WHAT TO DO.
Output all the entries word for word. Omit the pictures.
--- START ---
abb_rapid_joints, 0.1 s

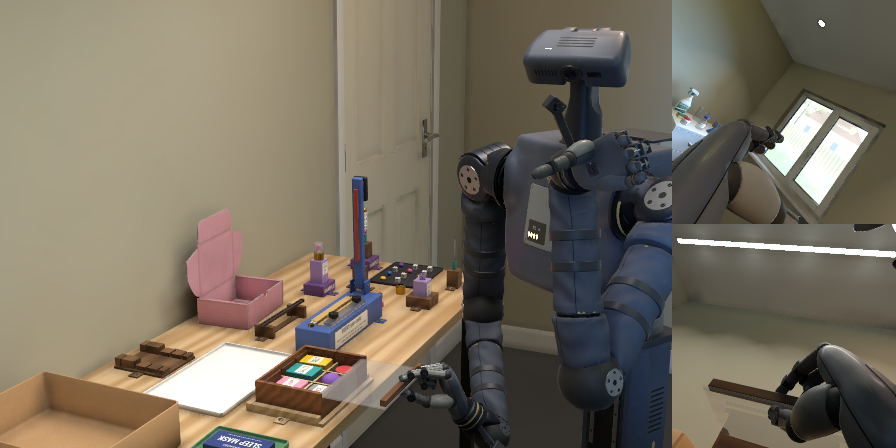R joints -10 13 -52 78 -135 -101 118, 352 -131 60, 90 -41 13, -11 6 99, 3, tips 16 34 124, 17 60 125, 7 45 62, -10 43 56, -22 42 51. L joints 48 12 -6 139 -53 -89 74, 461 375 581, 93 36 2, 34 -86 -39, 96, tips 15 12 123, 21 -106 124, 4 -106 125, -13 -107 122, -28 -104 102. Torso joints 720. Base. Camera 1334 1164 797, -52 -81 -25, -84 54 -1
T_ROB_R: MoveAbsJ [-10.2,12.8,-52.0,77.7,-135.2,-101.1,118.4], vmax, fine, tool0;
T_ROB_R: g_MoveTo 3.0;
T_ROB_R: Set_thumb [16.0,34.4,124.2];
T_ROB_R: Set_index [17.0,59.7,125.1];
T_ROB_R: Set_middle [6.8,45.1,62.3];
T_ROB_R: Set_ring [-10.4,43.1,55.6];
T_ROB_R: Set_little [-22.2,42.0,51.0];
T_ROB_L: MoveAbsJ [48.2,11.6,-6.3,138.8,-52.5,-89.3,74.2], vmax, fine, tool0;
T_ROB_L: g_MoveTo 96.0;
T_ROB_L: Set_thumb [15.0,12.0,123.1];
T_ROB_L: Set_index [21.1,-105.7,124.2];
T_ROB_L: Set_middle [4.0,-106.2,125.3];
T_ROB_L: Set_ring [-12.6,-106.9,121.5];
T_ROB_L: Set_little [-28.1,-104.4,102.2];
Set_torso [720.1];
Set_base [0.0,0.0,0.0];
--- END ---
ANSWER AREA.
abb_rapid_joints, 0.1 s

R joints -10 13 -52 78 -135 -101 118, 352 -131 60, 90 -41 13, -11 6 99, 3, tips 16 34 124, 17 60 125, 7 45 62, -10 43 56, -22 42 51. L joints 48 12 -6 139 -53 -89 74, 461 375 581, 93 36 2, 34 -86 -39, 96, tips 15 12 123, 21 -106 124, 4 -106 125, -13 -107 122, -28 -104 102. Torso joints 720. Base. Camera 1334 1164 797, -52 -81 -25, -84 54 -1
T_ROB_R: MoveAbsJ [-10.2,12.8,-52.0,77.7,-135.2,-101.1,118.4], vmax, fine, tool0;
T_ROB_R: g_MoveTo 3.0;
T_ROB_R: Set_thumb [16.0,34.4,124.2];
T_ROB_R: Set_index [17.0,59.7,125.1];
T_ROB_R: Set_middle [6.8,45.1,62.3];
T_ROB_R: Set_ring [-10.4,43.1,55.6];
T_ROB_R: Set_little [-22.2,42.0,51.0];
T_ROB_L: MoveAbsJ [48.2,11.6,-6.3,138.8,-52.5,-89.3,74.2], vmax, fine, tool0;
T_ROB_L: g_MoveTo 96.0;
T_ROB_L: Set_thumb [15.0,12.0,123.1];
T_ROB_L: Set_index [21.1,-105.7,124.2];
T_ROB_L: Set_middle [4.0,-106.2,125.3];
T_ROB_L: Set_ring [-12.6,-106.9,121.5];
T_ROB_L: Set_little [-28.1,-104.4,102.2];
Set_torso [720.1];
Set_base [0.0,0.0,0.0];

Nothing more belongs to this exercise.